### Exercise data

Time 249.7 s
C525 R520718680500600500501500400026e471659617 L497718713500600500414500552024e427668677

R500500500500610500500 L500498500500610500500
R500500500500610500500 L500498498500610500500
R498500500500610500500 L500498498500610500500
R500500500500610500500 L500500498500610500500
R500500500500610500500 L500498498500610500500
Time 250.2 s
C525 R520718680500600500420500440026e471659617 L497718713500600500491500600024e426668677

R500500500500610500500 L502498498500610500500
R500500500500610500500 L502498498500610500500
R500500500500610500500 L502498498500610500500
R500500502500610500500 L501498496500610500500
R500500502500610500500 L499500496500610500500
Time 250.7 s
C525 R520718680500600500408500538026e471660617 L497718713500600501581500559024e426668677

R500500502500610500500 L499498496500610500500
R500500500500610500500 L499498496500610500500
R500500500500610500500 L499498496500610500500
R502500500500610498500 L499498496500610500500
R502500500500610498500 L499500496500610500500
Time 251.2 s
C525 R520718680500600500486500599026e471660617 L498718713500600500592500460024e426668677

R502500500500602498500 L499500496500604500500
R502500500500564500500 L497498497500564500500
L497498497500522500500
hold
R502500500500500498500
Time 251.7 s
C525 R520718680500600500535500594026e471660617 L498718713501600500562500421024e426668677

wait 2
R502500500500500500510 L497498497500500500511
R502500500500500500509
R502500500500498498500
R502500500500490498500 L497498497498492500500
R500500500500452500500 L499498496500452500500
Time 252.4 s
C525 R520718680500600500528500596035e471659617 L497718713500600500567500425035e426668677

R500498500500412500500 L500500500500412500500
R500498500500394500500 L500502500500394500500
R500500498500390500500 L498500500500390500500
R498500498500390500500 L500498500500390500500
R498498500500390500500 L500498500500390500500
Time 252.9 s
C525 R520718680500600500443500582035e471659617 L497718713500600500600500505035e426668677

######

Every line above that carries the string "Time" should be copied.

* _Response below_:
Time 249.7 s
Time 250.2 s
Time 250.7 s
Time 251.2 s
Time 251.7 s
Time 252.4 s
Time 252.9 s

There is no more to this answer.